Having lots of fun with Threadripper the last few weeks. I haven’t seen much traffic on this, so I’m making a post here in hopes that people searching for it will find this thread on the Level1 forum. I intend to link to other places on the internet where people might be discussing and/or resolving this issue. This seems really similar to a problem that Intel’s X99 had on launch that was fixed with a later software update. PCIe Bus errors occur in certain circumstances (“by default”) on popular distros such as Fedora and Ubuntu. I have tested as far as 4.13-git and the errors still occur. As I mentioned on my VFIO live stream the other day, you can mitigate the issue by disabling message signaled interrupts and/or memory mapped IO. I’ve had some conflicting reports that disabling mmio also disables msi, but I’m not too sure about that because of what I’m seeing in load testing.
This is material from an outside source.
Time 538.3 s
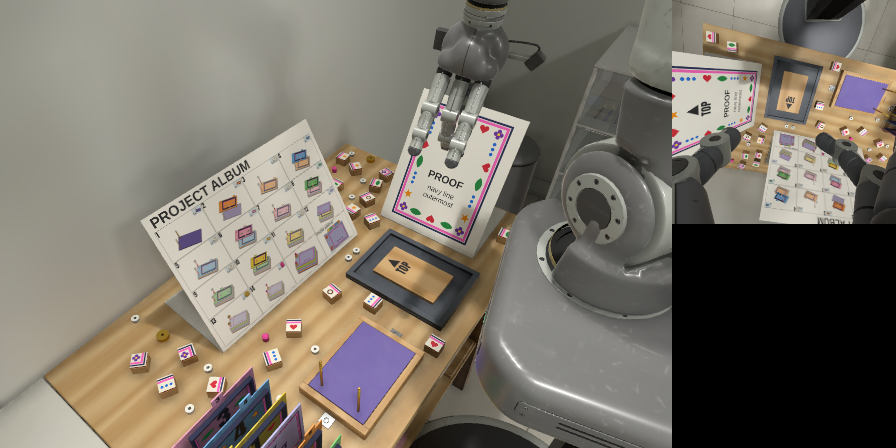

Here are the errors Threadripper users are seeing: [ 641.339624] dpc 0000:00:01.1:pcie010: DPC containment event, status:0x1f00 source:0x0000 [ 641.339641] pcieport 0000:00:01.1: AER: Corrected error received: id=0000 [ 641.339646] pcieport 0000:00:01.1: PCIe Bus Error: severity=Corrected, type=Data Link Layer, id=0009(Receiver ID) [ 641.339649] pcieport 0000:00:01.1: device [1022:1453] error status/mask=00000040/00006000 [ 641.339652] pcieport 0000:00:01.1: [ 6] Bad TLP [ 643.385764] dpc 0000:00:01.1:pcie010: DPC containment event, status:0x1f00 source:0x0000 [ 643.385783] pcieport 0000:00:01.1: AER: Corrected error received: id=0000 [ 643.385787] pcieport 0000:00:01.1: PCIe Bus Error: severity=Corrected, type=Data Link Layer, id=0009(Receiver ID) [ 643.385791] pcieport 0000:00:01.1: device [1022:1453] error status/mask=00000040/00006000 [ 643.385794] pcieport 0000:00:01.1: [ 6] Bad TLP [ 648.193351] dpc 0000:00:01.1:pcie010: DPC containment event, status:0x1f00 source:0x0000 [ 648.193372] pcieport 0000:00:01.1: AER: Multiple Corrected…

Elitist-Neckbeard · July 13, 2018, 9:20pm

I did have those errors, and following derpology’s advice solved them for now. The alternative to turning pcie_aspm off is dissabling pcie error messages, which doesn’t seem to solve the problem more than covering it up.

I had that issue Wendell mentioned all the time before I set that kernel argument. This amd_iommu_unmap problem I’m having only occurs when I shutdown the virtual machine.

It seems like the Threadripper, x399, and Vega each have a variety of unrelated problems.

elixir77 · December 14, 2018, 4:19pm

Sorry, very dumb question here, but where in the XML is this added and does is need to point directly to the GPU with the domain, bus, and slot? Or does this not matter and the VM will figure it out itself?